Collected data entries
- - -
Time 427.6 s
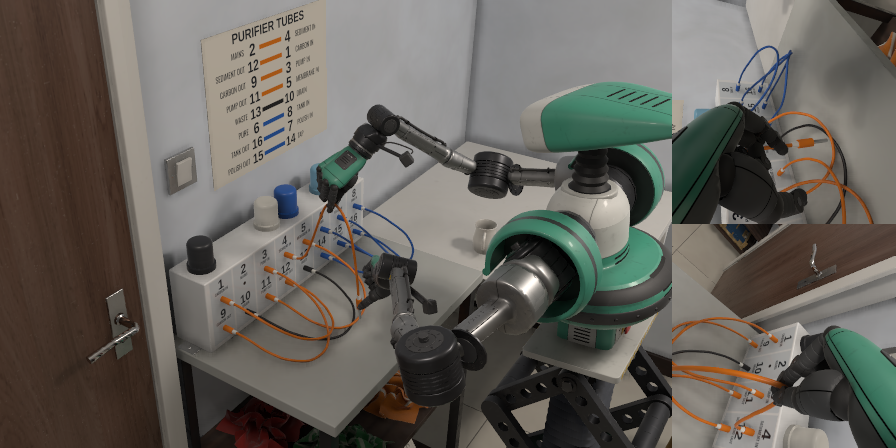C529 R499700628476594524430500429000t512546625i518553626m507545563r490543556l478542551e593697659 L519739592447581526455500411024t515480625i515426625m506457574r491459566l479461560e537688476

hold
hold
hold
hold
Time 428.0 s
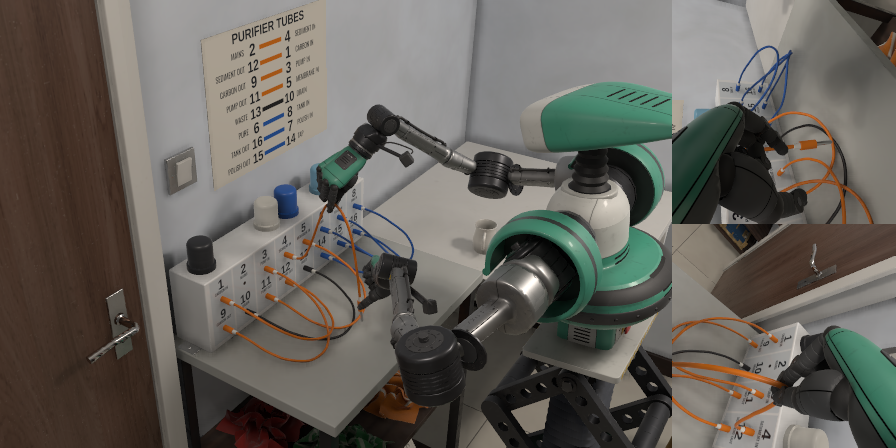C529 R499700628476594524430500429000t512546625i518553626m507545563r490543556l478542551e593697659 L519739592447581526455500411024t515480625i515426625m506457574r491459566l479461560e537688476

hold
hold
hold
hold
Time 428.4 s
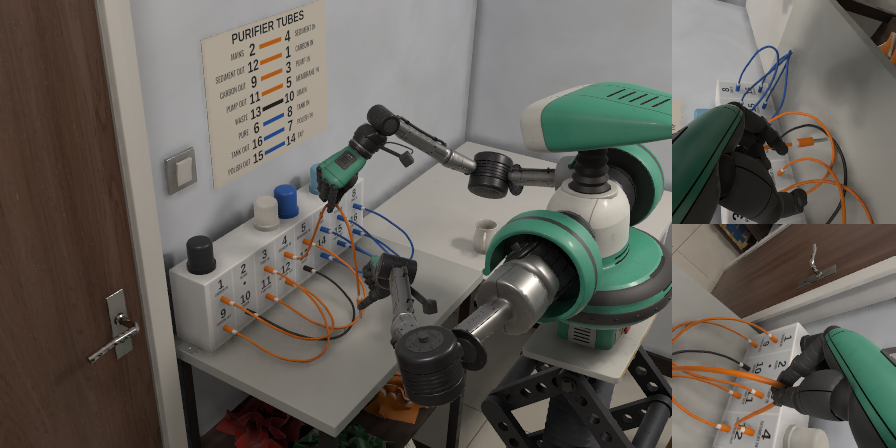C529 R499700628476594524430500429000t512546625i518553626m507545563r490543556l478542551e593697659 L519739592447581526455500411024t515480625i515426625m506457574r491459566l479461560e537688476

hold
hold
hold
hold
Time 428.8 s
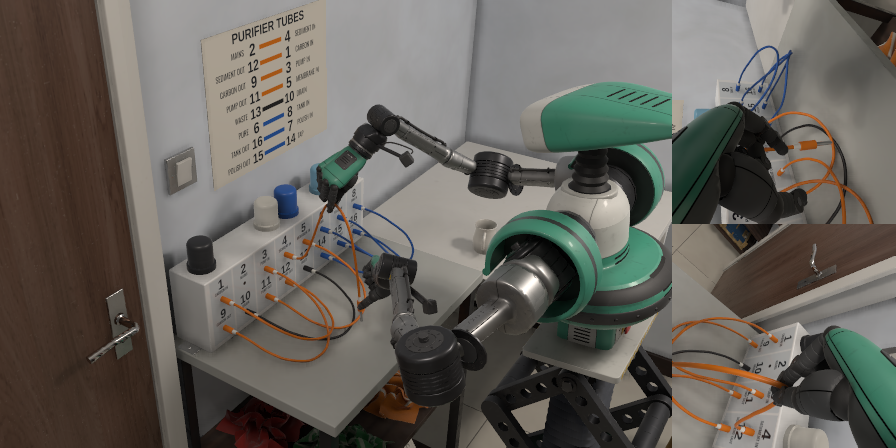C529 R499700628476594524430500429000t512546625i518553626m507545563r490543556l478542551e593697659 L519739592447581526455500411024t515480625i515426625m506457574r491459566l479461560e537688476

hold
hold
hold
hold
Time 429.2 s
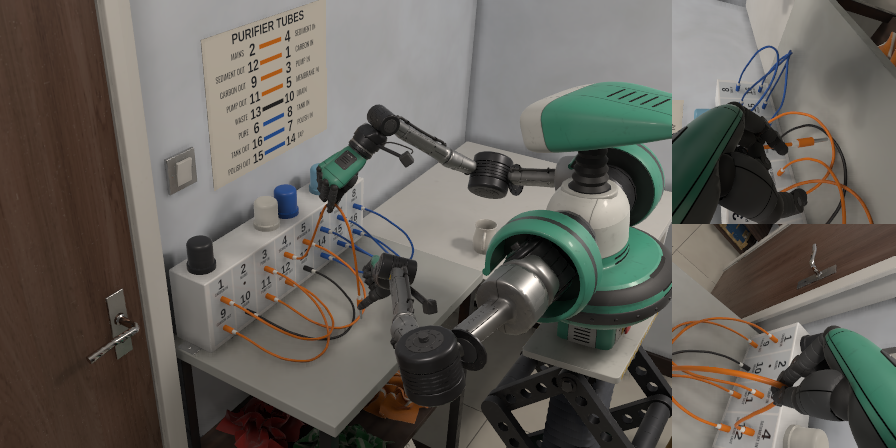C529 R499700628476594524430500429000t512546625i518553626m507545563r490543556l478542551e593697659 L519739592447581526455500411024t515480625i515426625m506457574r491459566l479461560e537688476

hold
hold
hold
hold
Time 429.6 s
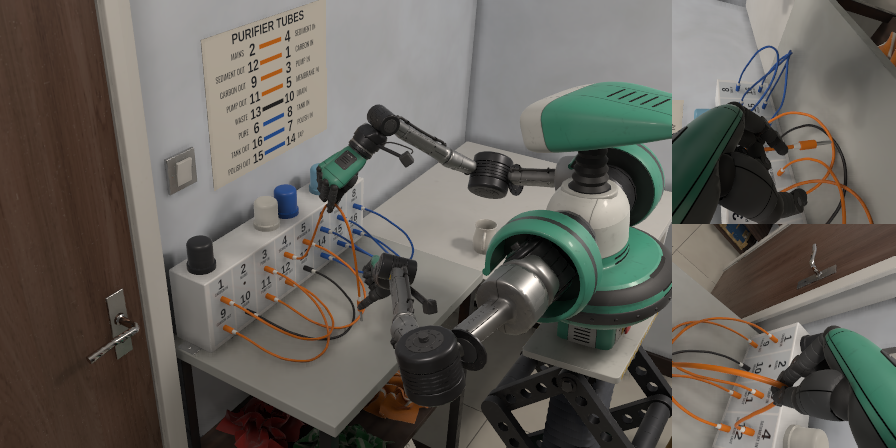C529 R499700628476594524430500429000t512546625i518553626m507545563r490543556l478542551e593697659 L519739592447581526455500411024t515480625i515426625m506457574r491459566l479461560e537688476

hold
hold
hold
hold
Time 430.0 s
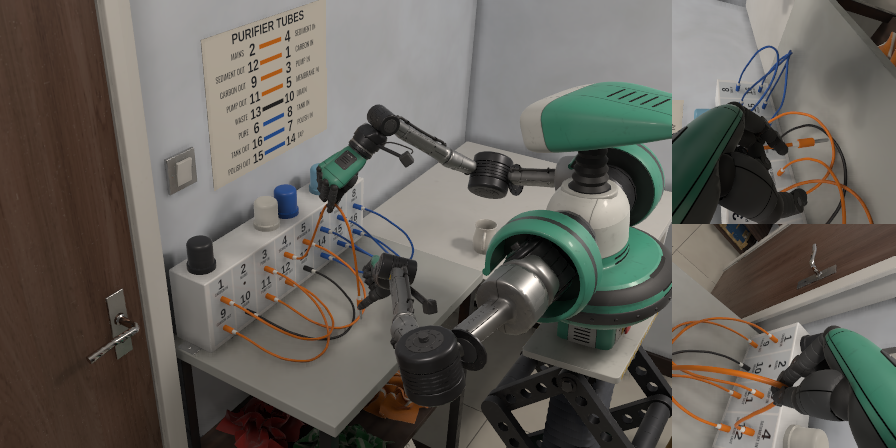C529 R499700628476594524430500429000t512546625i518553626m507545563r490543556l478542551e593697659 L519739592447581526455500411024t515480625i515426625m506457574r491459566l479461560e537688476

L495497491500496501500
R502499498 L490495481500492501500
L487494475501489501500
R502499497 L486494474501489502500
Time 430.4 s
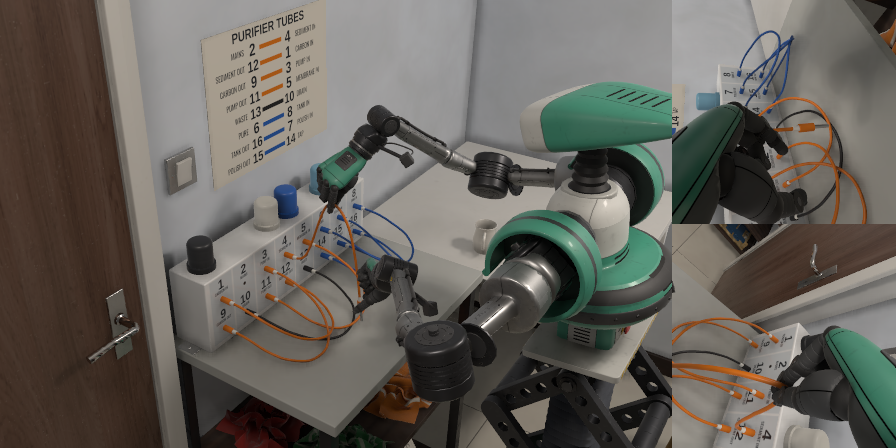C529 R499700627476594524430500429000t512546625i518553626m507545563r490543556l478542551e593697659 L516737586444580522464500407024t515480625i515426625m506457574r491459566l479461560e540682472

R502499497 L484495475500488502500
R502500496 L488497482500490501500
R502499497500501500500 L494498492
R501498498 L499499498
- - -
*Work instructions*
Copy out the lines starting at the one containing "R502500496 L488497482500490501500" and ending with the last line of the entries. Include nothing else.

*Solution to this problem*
R502500496 L488497482500490501500
R502499497500501500500 L494498492
R501498498 L499499498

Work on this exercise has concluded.